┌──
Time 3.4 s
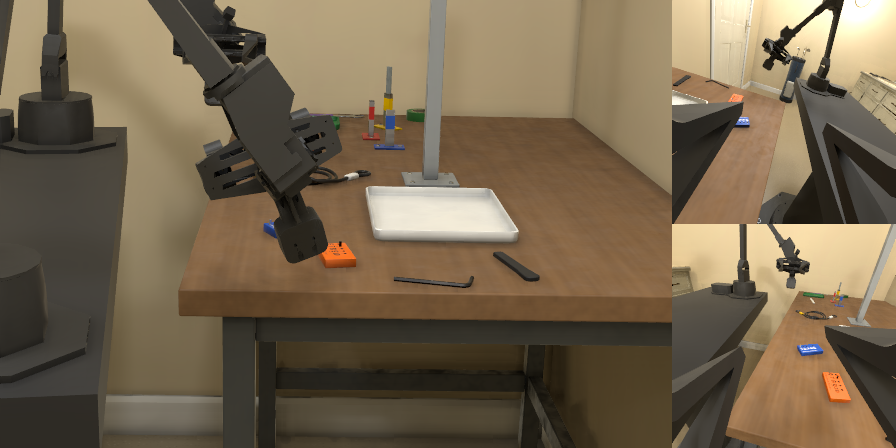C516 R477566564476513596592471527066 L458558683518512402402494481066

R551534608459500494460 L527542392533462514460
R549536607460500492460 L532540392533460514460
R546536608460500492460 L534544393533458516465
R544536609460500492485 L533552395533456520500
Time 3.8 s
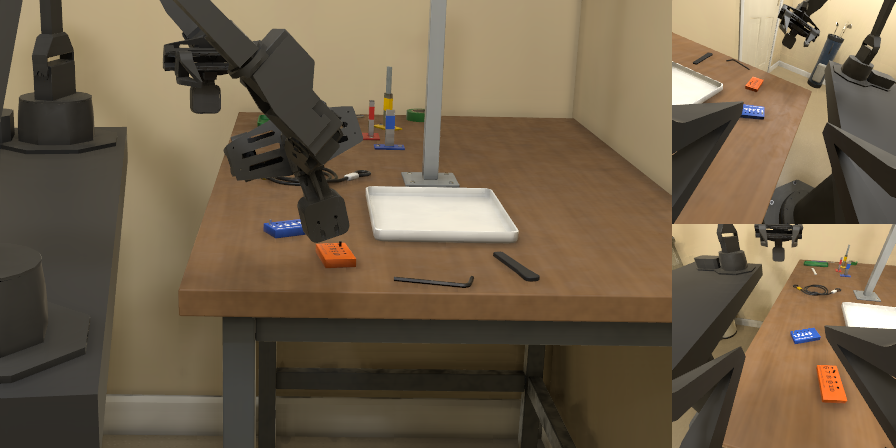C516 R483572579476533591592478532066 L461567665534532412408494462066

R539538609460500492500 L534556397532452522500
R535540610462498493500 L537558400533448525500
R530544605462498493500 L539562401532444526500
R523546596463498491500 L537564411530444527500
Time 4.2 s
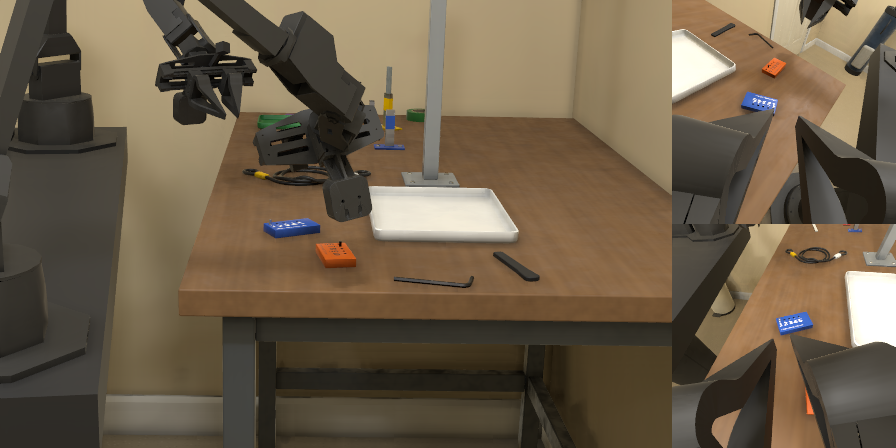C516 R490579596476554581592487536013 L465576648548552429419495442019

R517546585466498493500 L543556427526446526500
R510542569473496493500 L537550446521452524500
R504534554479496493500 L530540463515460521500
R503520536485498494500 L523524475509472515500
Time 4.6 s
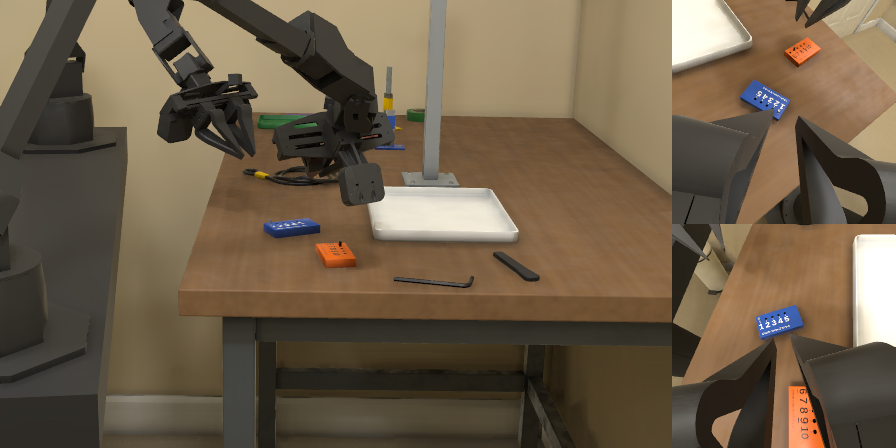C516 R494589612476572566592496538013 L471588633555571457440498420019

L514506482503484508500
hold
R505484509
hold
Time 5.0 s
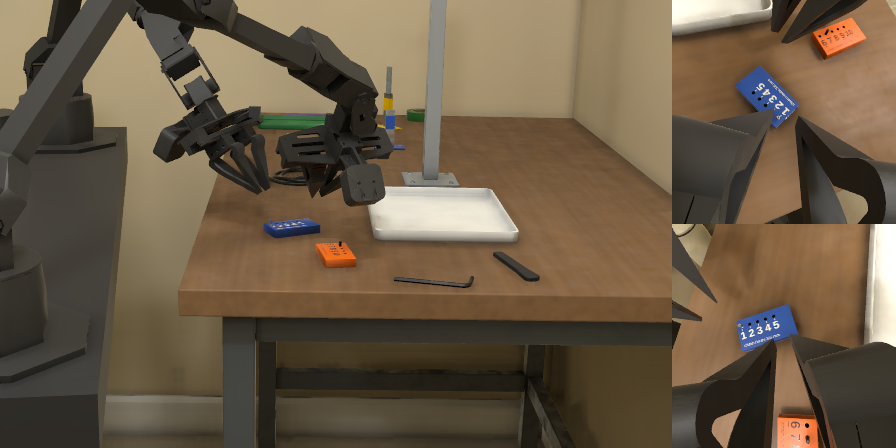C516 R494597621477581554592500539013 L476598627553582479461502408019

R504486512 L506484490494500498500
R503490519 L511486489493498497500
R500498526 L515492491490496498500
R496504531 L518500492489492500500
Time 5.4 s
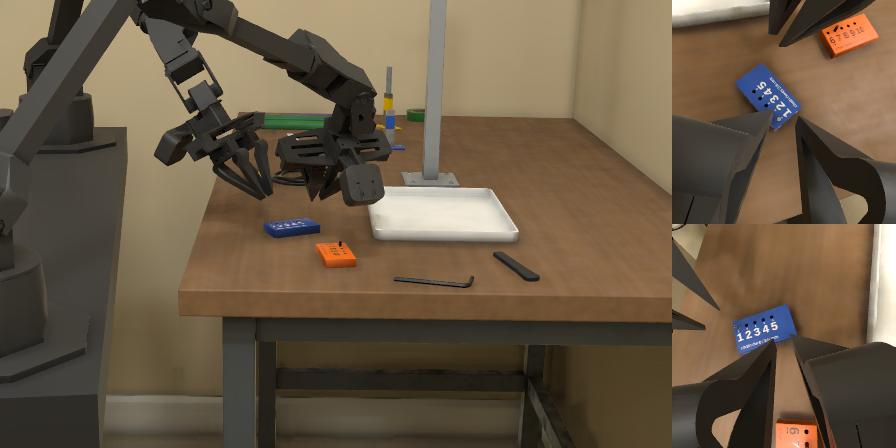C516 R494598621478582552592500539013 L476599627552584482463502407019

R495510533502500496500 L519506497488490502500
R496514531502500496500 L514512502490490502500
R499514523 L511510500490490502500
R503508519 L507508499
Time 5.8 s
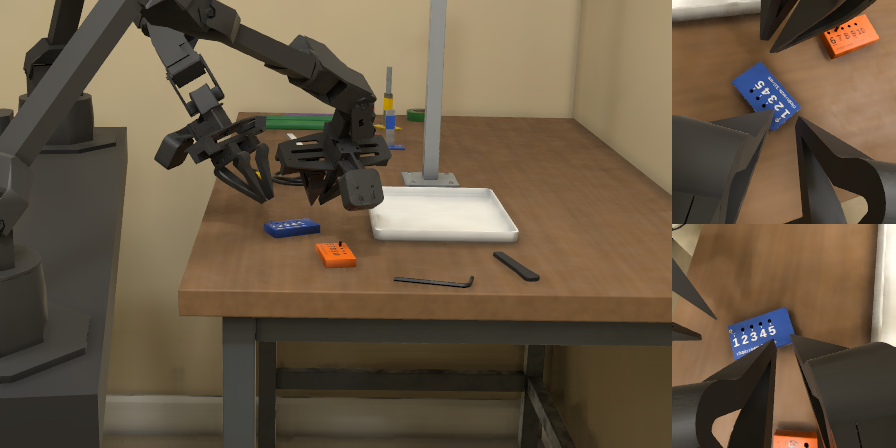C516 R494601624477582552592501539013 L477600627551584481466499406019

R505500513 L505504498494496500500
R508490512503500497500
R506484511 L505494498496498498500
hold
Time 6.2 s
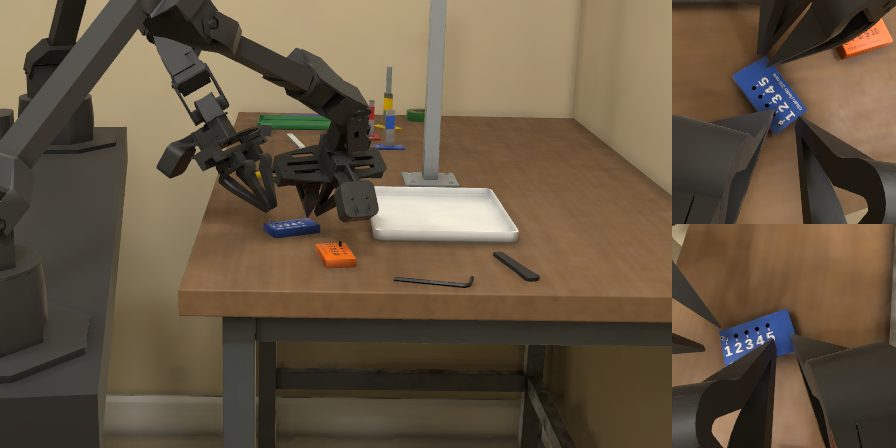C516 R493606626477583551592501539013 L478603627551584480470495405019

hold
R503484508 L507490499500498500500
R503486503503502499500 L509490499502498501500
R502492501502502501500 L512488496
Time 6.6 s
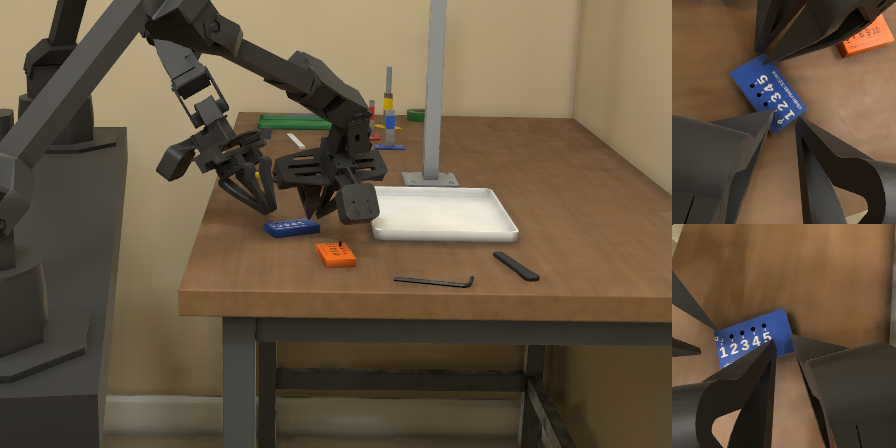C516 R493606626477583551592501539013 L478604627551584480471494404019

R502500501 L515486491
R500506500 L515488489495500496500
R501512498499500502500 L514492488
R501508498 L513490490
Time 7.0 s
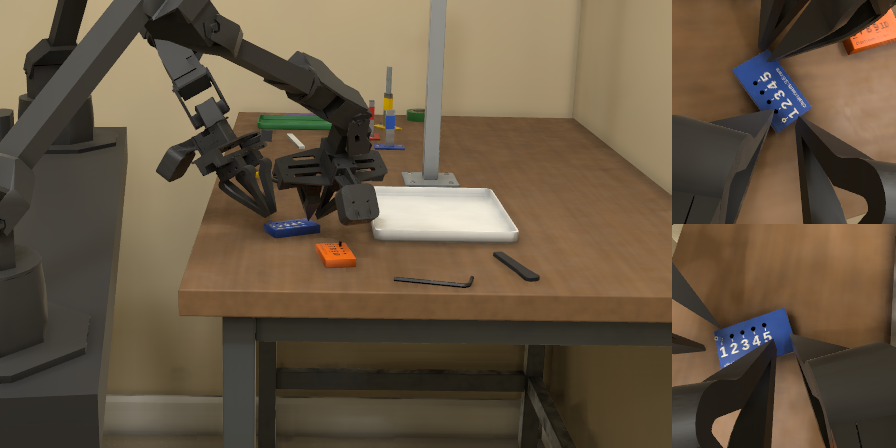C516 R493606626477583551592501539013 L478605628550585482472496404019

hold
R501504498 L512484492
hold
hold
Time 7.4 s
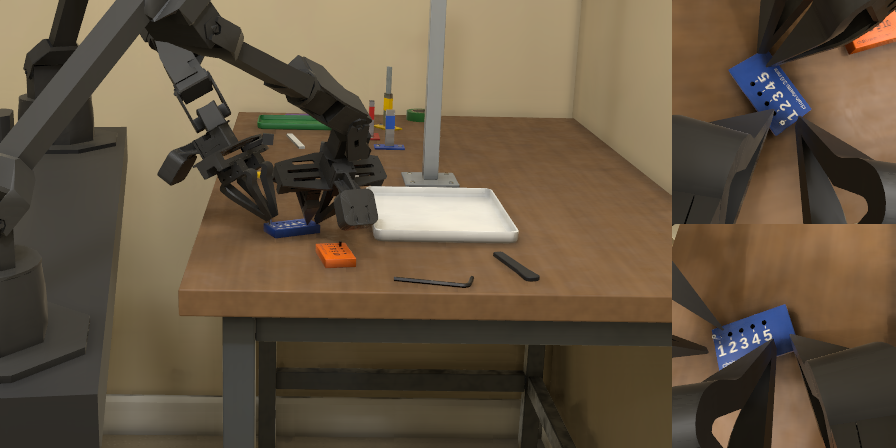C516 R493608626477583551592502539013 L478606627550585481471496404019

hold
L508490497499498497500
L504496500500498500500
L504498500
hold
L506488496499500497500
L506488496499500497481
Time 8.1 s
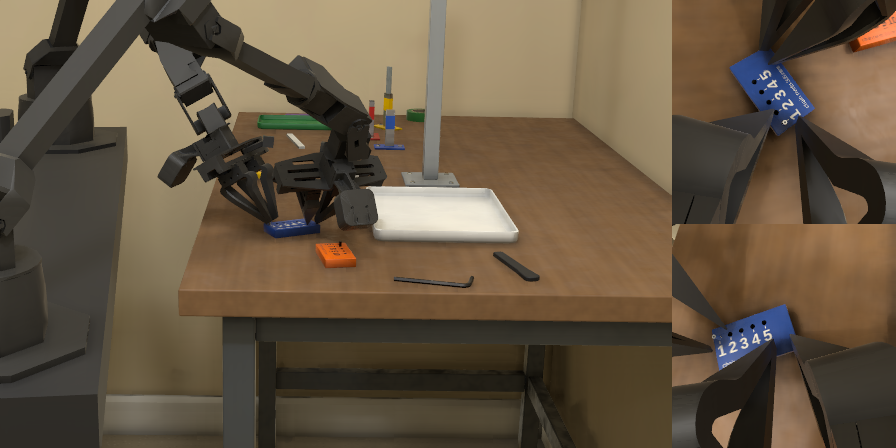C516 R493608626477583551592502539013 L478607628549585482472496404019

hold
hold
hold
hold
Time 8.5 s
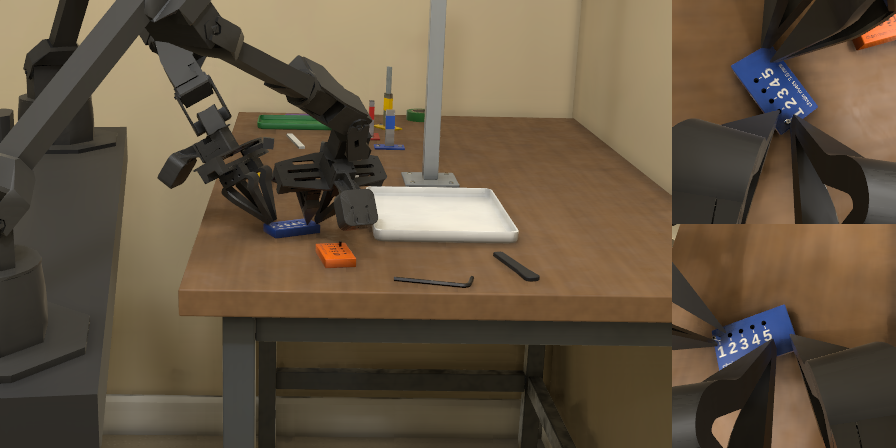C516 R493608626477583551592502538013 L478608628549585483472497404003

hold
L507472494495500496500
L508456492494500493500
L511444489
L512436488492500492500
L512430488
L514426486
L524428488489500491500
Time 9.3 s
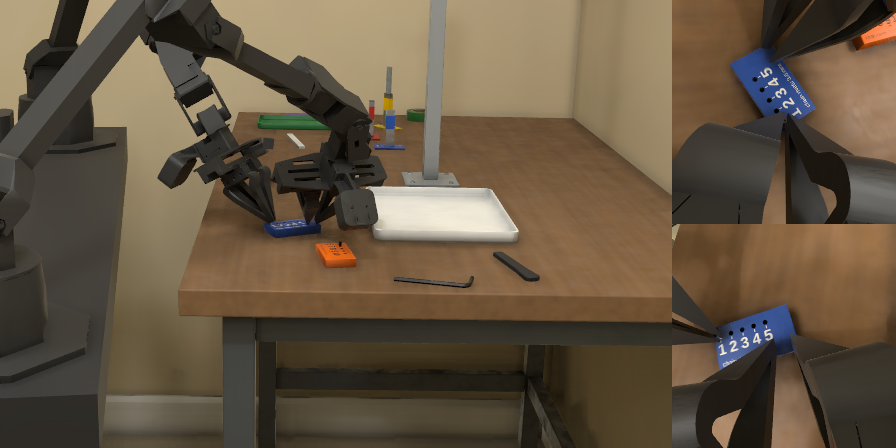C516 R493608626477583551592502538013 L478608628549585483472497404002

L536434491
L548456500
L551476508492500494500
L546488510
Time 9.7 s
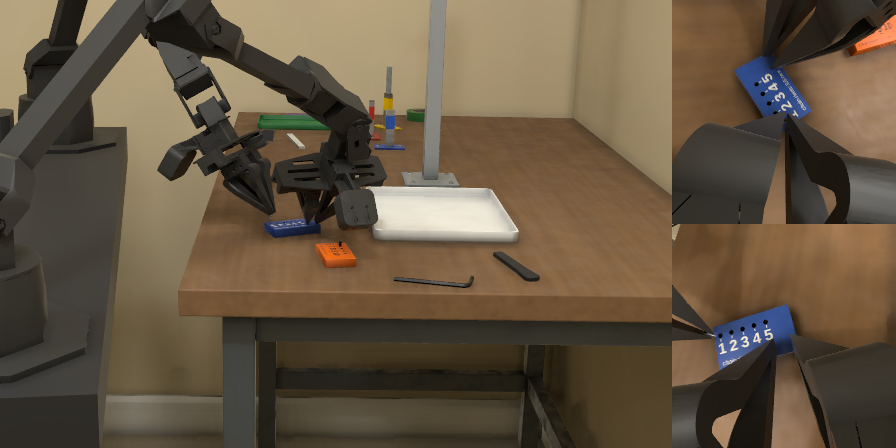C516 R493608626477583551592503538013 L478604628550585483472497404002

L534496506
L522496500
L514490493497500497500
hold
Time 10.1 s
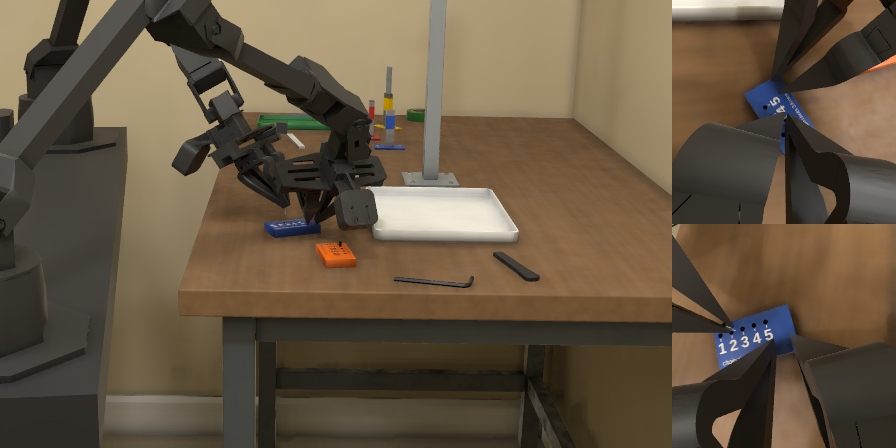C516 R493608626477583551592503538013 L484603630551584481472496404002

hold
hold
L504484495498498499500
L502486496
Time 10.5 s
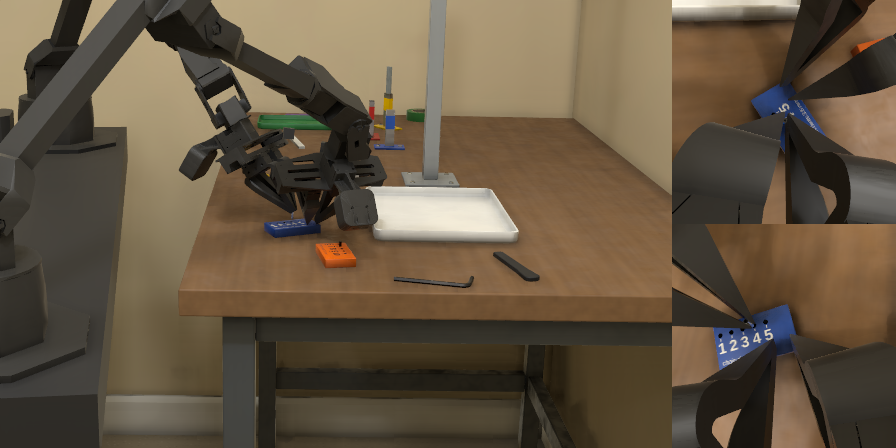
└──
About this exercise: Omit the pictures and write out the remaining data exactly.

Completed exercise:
Time 3.4 s
C516 R477566564476513596592471527066 L458558683518512402402494481066

R551534608459500494460 L527542392533462514460
R549536607460500492460 L532540392533460514460
R546536608460500492460 L534544393533458516465
R544536609460500492485 L533552395533456520500
Time 3.8 s
C516 R483572579476533591592478532066 L461567665534532412408494462066

R539538609460500492500 L534556397532452522500
R535540610462498493500 L537558400533448525500
R530544605462498493500 L539562401532444526500
R523546596463498491500 L537564411530444527500
Time 4.2 s
C516 R490579596476554581592487536013 L465576648548552429419495442019

R517546585466498493500 L543556427526446526500
R510542569473496493500 L537550446521452524500
R504534554479496493500 L530540463515460521500
R503520536485498494500 L523524475509472515500
Time 4.6 s
C516 R494589612476572566592496538013 L471588633555571457440498420019

L514506482503484508500
hold
R505484509
hold
Time 5.0 s
C516 R494597621477581554592500539013 L476598627553582479461502408019

R504486512 L506484490494500498500
R503490519 L511486489493498497500
R500498526 L515492491490496498500
R496504531 L518500492489492500500
Time 5.4 s
C516 R494598621478582552592500539013 L476599627552584482463502407019

R495510533502500496500 L519506497488490502500
R496514531502500496500 L514512502490490502500
R499514523 L511510500490490502500
R503508519 L507508499
Time 5.8 s
C516 R494601624477582552592501539013 L477600627551584481466499406019

R505500513 L505504498494496500500
R508490512503500497500
R506484511 L505494498496498498500
hold
Time 6.2 s
C516 R493606626477583551592501539013 L478603627551584480470495405019

hold
R503484508 L507490499500498500500
R503486503503502499500 L509490499502498501500
R502492501502502501500 L512488496
Time 6.6 s
C516 R493606626477583551592501539013 L478604627551584480471494404019

R502500501 L515486491
R500506500 L515488489495500496500
R501512498499500502500 L514492488
R501508498 L513490490
Time 7.0 s
C516 R493606626477583551592501539013 L478605628550585482472496404019

hold
R501504498 L512484492
hold
hold
Time 7.4 s
C516 R493608626477583551592502539013 L478606627550585481471496404019

hold
L508490497499498497500
L504496500500498500500
L504498500
hold
L506488496499500497500
L506488496499500497481
Time 8.1 s
C516 R493608626477583551592502539013 L478607628549585482472496404019

hold
hold
hold
hold
Time 8.5 s
C516 R493608626477583551592502538013 L478608628549585483472497404003

hold
L507472494495500496500
L508456492494500493500
L511444489
L512436488492500492500
L512430488
L514426486
L524428488489500491500
Time 9.3 s
C516 R493608626477583551592502538013 L478608628549585483472497404002

L536434491
L548456500
L551476508492500494500
L546488510
Time 9.7 s
C516 R493608626477583551592503538013 L478604628550585483472497404002

L534496506
L522496500
L514490493497500497500
hold
Time 10.1 s
C516 R493608626477583551592503538013 L484603630551584481472496404002

hold
hold
L504484495498498499500
L502486496
Time 10.5 s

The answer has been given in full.